Your dog is very dominant. He growls to warn you that you are breaking the rules.
If you have young children, when you see a behavioural trainer, they will consider the safety of the children first.
Being kind to him won't help, you need to start ignoring him and being offhand. And you need urgent help with this dog.
We can't fix this one over the internet. Please go to your vets surgery and ask for a referral to a behavioural trainer as soon as possible.
If your dog considers that someone has gone too far and ignored his warning growls, he will bite.

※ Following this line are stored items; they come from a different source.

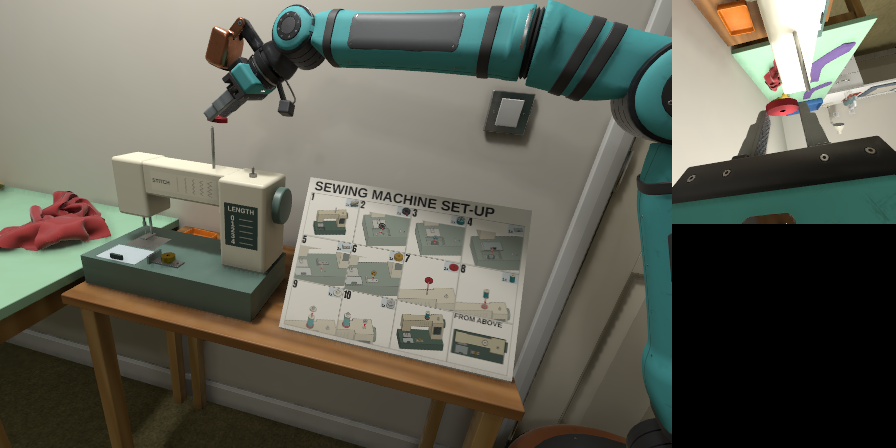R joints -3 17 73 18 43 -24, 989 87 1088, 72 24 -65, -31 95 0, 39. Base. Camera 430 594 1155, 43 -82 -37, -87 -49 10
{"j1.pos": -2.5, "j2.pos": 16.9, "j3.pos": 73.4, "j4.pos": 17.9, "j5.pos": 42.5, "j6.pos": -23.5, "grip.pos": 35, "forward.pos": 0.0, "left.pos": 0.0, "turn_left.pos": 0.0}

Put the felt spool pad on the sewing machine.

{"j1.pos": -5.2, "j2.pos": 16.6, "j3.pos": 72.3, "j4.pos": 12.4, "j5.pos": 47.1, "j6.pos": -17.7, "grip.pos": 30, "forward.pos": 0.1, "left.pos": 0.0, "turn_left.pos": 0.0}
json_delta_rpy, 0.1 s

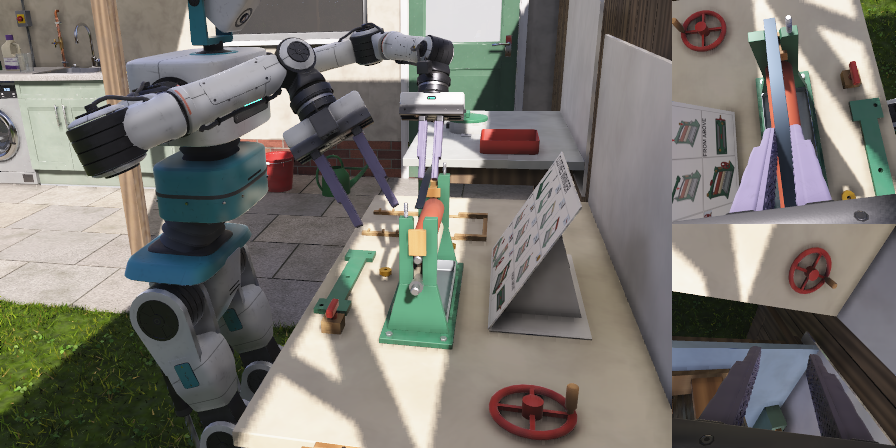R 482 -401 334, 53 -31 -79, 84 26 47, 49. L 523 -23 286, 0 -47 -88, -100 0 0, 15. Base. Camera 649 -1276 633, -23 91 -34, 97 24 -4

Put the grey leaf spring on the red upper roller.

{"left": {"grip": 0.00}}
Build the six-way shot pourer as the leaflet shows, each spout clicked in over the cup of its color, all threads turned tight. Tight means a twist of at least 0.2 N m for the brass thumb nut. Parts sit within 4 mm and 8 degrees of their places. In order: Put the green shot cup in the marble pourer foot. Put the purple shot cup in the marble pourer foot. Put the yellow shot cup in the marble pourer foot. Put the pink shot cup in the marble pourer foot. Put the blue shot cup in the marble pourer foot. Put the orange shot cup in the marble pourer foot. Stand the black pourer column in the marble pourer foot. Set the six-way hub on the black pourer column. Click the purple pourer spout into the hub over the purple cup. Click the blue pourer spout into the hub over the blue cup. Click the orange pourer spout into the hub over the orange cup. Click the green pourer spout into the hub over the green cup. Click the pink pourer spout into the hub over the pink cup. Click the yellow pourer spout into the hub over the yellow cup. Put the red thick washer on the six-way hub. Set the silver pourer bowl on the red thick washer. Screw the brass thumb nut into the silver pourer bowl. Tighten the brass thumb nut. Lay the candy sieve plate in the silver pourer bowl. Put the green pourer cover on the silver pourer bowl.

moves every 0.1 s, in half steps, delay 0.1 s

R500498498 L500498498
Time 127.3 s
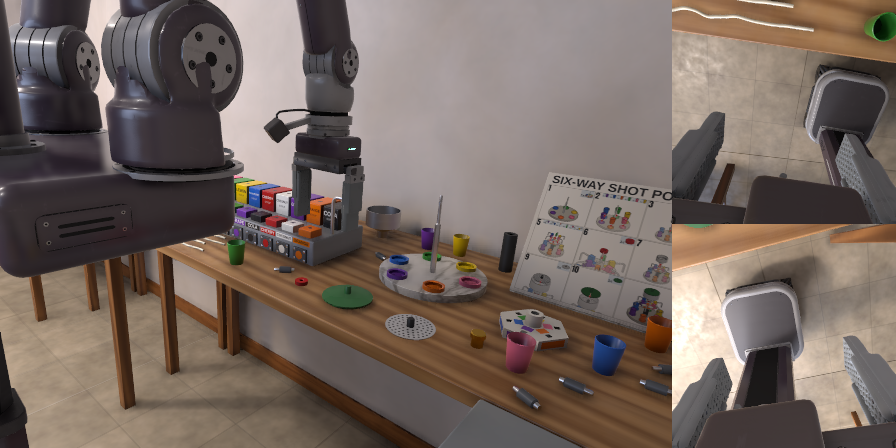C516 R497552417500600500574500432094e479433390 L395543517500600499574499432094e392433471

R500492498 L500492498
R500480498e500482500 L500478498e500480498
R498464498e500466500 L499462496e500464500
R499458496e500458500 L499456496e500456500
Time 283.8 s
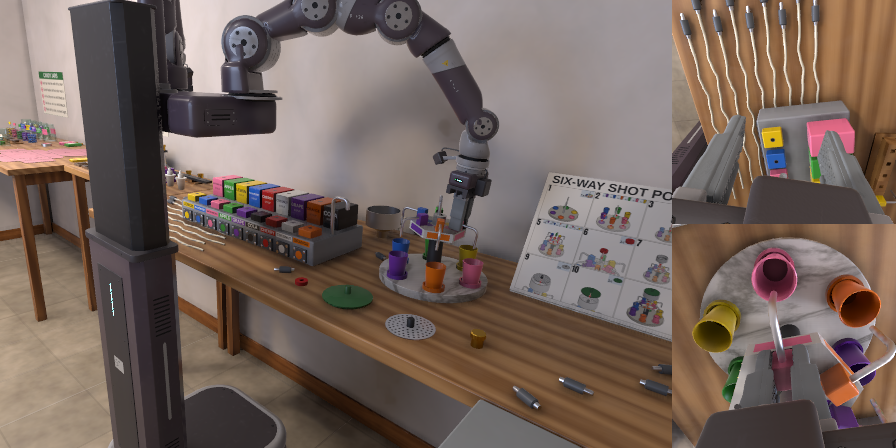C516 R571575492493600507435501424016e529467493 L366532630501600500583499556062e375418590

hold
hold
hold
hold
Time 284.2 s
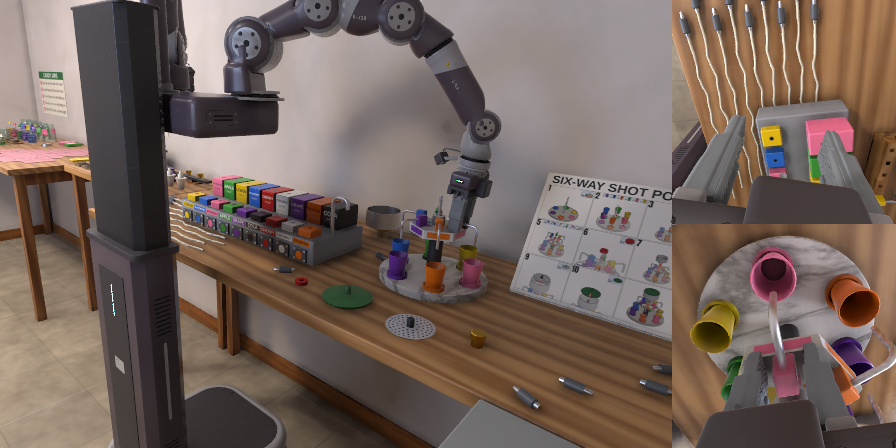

You don't say how old he is. If he has been ruling the roost for longer than a couple of years, you may have to get help. I assume you are not very skilled in dog training or he would not have reached the point he has. Dogs are pack animals and every pack has a leader. Your dog thinks that HE is the leader, and you have been letting him call the shots. If YOU try to take over now, you may have a fight on your hands. Get in touch with a local dog training club. Explain your situation. They may be able to help you.
Either he's in pain, or he has a dominance problem. It's of course super that you treat him nice, but it could lead to serious accidents. And I would urge you to either go to a "dog school" and you and him can learn who's the leader of the pack, not him! ASAP! now he growls next step is biting, and most likely you then have to put him to sleep. and it might be only because there's a miss communication between your dog and you. A dog needs to know his place, and always remind him of it. As soon as you let him get away with growling, you can start over again! And hitting your dog is no answer, he doesn't understand why, he'll only get more defencive. Put him belly up on the ground and correct him in a low harsh voice. Don't let him get up until he gives up growling! This is just one tip, but at dog school they can teach both of you the rest!
Because he is becoming a grumply old man.
Human males get grumpy so why not dogs. The only suggestion I have is that you get a muzzle for when he is likely to meet children etc.